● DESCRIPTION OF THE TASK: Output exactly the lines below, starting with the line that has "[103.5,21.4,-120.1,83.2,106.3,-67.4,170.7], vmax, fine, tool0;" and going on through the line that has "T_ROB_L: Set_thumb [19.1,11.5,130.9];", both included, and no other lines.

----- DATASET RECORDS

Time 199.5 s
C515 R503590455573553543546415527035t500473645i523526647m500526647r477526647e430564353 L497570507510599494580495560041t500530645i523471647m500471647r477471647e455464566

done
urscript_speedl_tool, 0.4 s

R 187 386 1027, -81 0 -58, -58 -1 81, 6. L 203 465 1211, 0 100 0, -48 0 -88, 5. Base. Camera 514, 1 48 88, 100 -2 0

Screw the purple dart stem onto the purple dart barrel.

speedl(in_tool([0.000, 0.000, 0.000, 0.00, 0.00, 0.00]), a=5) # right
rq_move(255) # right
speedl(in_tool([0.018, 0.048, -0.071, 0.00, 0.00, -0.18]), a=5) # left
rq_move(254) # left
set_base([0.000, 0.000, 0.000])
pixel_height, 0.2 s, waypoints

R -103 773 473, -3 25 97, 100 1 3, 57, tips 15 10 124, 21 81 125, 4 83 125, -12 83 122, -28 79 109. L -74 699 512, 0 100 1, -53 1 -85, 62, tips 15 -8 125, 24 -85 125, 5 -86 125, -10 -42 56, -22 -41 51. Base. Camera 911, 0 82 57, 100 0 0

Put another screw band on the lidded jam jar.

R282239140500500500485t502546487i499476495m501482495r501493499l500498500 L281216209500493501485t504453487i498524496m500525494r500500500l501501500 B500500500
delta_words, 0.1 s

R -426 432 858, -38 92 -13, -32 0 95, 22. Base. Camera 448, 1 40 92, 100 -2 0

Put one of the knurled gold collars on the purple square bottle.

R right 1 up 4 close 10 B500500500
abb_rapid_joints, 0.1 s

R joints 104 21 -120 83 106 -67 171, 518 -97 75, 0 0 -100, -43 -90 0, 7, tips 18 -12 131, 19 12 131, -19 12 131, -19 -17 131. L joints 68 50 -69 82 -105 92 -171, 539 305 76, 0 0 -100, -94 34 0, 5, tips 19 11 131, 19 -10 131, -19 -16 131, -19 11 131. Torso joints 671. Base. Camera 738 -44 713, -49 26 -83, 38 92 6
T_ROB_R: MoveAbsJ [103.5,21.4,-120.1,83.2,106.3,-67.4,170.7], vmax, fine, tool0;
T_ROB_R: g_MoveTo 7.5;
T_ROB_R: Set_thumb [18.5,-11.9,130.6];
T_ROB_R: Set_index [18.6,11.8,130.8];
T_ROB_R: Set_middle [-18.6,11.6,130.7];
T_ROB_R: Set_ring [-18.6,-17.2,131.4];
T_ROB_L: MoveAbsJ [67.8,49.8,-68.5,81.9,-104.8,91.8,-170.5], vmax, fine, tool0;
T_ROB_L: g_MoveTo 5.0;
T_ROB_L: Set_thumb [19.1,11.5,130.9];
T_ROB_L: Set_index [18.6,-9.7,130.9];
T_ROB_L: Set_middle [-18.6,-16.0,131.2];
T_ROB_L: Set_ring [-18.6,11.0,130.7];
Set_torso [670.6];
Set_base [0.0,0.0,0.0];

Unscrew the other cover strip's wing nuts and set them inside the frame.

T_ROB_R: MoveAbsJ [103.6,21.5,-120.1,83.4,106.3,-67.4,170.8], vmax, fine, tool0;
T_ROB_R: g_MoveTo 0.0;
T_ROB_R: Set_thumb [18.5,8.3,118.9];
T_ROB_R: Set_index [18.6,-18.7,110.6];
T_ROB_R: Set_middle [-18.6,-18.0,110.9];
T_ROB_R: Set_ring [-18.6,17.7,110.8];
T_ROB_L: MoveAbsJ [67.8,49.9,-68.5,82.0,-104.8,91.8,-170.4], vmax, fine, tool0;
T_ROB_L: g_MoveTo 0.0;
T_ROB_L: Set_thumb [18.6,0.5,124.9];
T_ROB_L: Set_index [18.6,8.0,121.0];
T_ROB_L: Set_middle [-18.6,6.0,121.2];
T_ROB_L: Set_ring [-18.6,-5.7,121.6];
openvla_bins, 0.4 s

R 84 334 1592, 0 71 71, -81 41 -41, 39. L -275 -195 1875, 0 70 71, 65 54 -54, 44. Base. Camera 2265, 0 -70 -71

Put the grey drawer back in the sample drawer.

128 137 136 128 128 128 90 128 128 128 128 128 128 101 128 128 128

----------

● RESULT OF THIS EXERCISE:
T_ROB_R: MoveAbsJ [103.5,21.4,-120.1,83.2,106.3,-67.4,170.7], vmax, fine, tool0;
T_ROB_R: g_MoveTo 7.5;
T_ROB_R: Set_thumb [18.5,-11.9,130.6];
T_ROB_R: Set_index [18.6,11.8,130.8];
T_ROB_R: Set_middle [-18.6,11.6,130.7];
T_ROB_R: Set_ring [-18.6,-17.2,131.4];
T_ROB_L: MoveAbsJ [67.8,49.8,-68.5,81.9,-104.8,91.8,-170.5], vmax, fine, tool0;
T_ROB_L: g_MoveTo 5.0;
T_ROB_L: Set_thumb [19.1,11.5,130.9];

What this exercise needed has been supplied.